The time to imagine new programs is now, which also happens to be the right time to put other long-overdue reforms in place. Schwarzenegger mentioned one important change that he’s ready to move on: getting proper data on how students, teachers and schools are doing year to year. Data collection is decidedly unsexy, but vital to figuring out dropout rates and giving educators, parents and the public meaningful information about progress. California, which has gotten bogged down in bureaucratic squabbling and budget delays, has been way behind other states on this. That has hurt it under the federal No Child Left Behind Act.
But better data hardly count as the remaking of a failing school culture. Here are other steps the governor and Legislature could and should take, even in a Year of Budget Shortfall:
* Put the education code on a diet. Establish a commission to streamline one of the fattest, most rigid and complicated documents in government, and with it eliminate central bureaucracy jobs that oversee each unnecessary regulation. The whole point of charter schools is that they’re freed from many regulations so they can innovate, and then are held responsible for the outcome. Public schools must be run the same way -- including the accountability part. Those that fail should be broken up.
* Allocate money fairly. California has an arcane, outdated, crazy method for funding school districts that began after Proposition 13 passed in 1978. Districts with the same needs get different amounts per student simply because that’s how it was done 30 years ago. High school students in kindergarten-through-12th-grade districts get less money than those in high school-only districts. About 50 of the wealthiest areas of the state get more money than other districts, even though their students are less likely to need it. Significant money goes to meals programs in some districts, even though the funds no longer are used for meals, which are now a federal responsibility. Set one base sum for each student, depending on grade level. Then add to that sum based on rational special needs -- extra money for disadvantaged students, those still learning English, areas with high costs of living and rural districts where transportation costs can be prohibitive. This will be a tough fight, and the hard job of building political will and planning for fair funding should start now.
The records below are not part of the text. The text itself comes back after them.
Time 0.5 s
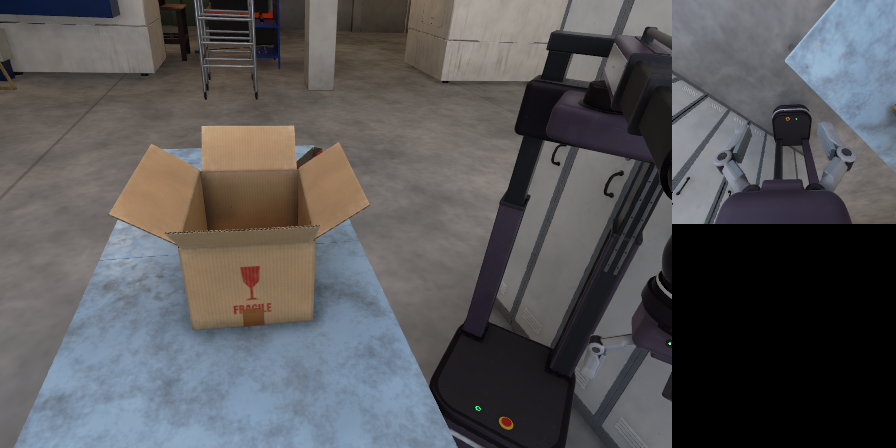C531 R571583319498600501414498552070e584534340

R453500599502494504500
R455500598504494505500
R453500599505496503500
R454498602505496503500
* Let locals decide how to spend money. School districts have too little voice in spending education funds. A host of programs with specialized funding, from antismoking education to civics lessons, tie their hands. Taking the categorical shackles off schools would free up money at the time they most need it. The one to start with is class-size reduction in primary schools. Let school leaders decide whether students through third grade might not be just fine with 24 children in a class instead of 19 or 20, so they can spend the savings where their students need it.
* Don’t be afraid of merit pay. When Schwarzenegger brought up the idea three years ago, the powerful California Teachers Assn. practically took off his newbie political head. But many of the top voices in school reform have come to agree that paying teachers based on how good a job they do instead of on experience and advanced degrees -- two things found to have very little connection to teacher performance -- is a good way to improve student performance. Teachers are right to say that they should be “professionalized” -- accorded greater respect, responsibility and pay. One of the first big-ticket items California should plan for is giving teachers the kinds of wages and working conditions that will attract top-drawer college students -- those most likely to become excellent teachers. And Schwarzenegger should begin discussions with educators about fair ways to judge a teacher’s merit. It must be based on more than test scores. The governor’s commission recommends peer review -- teachers evaluating teachers. That’s a good place to start.
These aren’t new ideas. They are old ones that have been blocked for years, sometimes decades, by special interests and political intransigence. They keep coming up anyway, because without them, more money for schools won’t make a difference. Real progress on the real causes of failure would make for a promising Year of Education, even without major new investments.